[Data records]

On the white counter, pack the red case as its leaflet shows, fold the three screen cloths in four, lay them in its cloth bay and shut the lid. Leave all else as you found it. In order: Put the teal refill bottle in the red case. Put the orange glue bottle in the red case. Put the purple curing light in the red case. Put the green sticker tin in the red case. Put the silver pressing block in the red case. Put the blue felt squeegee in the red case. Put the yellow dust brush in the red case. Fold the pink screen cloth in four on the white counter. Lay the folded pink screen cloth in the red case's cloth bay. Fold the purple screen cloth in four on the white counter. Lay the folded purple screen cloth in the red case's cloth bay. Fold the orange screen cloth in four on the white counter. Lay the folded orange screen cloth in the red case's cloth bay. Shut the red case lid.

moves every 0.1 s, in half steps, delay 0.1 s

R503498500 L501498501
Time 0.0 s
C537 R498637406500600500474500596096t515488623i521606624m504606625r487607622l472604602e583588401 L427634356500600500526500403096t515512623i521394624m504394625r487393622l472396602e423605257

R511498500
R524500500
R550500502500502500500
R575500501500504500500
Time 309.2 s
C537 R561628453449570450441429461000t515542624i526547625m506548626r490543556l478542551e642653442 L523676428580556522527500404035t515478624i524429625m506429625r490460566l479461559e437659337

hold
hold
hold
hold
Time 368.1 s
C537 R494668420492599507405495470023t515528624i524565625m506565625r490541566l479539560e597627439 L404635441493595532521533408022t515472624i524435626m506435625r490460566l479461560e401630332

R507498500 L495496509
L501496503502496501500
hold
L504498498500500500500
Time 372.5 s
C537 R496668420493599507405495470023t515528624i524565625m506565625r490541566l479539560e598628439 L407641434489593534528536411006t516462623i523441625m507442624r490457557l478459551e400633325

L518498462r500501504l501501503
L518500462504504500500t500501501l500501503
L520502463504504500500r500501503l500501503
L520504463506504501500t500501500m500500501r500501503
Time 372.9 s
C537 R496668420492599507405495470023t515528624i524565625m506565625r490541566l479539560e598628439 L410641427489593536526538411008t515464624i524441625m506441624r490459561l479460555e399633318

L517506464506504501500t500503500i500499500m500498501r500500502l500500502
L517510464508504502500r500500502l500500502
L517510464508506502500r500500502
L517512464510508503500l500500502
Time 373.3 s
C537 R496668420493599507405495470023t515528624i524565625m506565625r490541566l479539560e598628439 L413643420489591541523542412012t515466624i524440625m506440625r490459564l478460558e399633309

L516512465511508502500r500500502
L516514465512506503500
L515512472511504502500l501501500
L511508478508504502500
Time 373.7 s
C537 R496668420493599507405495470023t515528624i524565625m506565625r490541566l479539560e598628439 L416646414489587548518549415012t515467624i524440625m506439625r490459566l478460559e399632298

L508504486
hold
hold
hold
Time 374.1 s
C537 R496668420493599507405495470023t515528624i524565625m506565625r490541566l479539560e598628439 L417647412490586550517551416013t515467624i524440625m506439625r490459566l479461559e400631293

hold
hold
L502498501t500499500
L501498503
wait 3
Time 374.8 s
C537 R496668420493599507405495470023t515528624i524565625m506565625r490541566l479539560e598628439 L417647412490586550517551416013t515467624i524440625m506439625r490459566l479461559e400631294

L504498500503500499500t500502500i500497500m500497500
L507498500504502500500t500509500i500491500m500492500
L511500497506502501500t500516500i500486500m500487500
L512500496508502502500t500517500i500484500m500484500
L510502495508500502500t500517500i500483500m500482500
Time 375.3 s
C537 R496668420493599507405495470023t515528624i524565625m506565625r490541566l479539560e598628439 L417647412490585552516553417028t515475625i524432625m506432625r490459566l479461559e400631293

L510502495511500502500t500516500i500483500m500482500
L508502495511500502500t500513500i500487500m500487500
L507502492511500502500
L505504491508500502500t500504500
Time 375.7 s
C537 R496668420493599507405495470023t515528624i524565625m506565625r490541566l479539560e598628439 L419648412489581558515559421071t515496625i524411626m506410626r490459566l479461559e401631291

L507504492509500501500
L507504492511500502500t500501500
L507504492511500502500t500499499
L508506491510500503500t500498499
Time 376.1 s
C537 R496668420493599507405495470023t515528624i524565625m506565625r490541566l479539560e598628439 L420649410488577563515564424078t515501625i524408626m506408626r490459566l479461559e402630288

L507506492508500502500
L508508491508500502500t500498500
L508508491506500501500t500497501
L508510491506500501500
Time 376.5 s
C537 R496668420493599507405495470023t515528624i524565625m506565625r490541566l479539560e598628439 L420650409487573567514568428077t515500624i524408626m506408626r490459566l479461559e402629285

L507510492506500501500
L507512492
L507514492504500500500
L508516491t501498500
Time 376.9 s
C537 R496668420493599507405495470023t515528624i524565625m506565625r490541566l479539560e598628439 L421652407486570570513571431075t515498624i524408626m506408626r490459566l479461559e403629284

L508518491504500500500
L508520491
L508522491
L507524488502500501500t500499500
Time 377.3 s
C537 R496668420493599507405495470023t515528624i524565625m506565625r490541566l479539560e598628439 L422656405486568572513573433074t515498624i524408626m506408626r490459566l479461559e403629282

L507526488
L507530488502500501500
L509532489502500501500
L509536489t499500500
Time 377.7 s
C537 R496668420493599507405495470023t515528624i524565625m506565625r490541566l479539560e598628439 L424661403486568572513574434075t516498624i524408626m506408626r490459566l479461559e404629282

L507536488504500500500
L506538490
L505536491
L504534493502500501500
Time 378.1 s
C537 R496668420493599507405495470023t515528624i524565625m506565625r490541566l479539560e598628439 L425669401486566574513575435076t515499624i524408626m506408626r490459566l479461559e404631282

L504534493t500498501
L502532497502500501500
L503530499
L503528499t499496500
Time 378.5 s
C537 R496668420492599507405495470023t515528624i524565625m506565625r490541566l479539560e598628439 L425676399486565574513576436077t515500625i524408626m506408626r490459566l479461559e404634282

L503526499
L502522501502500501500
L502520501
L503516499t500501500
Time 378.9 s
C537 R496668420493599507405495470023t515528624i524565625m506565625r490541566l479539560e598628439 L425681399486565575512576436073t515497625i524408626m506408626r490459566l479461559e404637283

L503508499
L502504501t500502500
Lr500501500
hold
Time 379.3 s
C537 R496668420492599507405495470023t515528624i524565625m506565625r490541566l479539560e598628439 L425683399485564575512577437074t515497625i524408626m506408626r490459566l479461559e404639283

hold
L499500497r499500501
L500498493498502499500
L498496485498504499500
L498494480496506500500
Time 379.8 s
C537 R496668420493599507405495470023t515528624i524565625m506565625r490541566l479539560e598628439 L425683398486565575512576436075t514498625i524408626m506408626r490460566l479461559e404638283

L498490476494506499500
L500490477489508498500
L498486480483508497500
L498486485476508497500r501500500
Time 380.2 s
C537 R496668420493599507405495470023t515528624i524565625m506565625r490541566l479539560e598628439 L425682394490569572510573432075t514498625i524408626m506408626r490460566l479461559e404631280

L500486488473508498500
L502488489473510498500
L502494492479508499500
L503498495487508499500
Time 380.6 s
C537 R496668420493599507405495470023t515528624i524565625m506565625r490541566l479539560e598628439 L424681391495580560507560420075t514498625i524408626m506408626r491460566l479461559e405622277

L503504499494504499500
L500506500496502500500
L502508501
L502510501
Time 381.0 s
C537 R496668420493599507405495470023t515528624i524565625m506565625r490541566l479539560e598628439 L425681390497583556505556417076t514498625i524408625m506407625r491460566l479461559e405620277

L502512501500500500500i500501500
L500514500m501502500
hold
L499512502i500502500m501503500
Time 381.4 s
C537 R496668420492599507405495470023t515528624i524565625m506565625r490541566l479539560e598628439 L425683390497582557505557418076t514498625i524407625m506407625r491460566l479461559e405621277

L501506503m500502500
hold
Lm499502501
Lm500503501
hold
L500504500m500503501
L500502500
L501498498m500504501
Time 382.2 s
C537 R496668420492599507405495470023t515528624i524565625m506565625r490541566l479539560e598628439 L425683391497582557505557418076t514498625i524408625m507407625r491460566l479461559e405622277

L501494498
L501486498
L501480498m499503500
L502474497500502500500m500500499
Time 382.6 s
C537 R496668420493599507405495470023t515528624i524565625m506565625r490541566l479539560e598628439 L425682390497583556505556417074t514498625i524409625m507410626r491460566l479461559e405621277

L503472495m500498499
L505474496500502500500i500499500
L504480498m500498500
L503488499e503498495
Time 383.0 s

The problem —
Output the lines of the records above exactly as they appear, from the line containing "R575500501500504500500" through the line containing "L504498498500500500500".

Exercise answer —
R575500501500504500500
Time 309.2 s
C537 R561628453449570450441429461000t515542624i526547625m506548626r490543556l478542551e642653442 L523676428580556522527500404035t515478624i524429625m506429625r490460566l479461559e437659337

hold
hold
hold
hold
Time 368.1 s
C537 R494668420492599507405495470023t515528624i524565625m506565625r490541566l479539560e597627439 L404635441493595532521533408022t515472624i524435626m506435625r490460566l479461560e401630332

R507498500 L495496509
L501496503502496501500
hold
L504498498500500500500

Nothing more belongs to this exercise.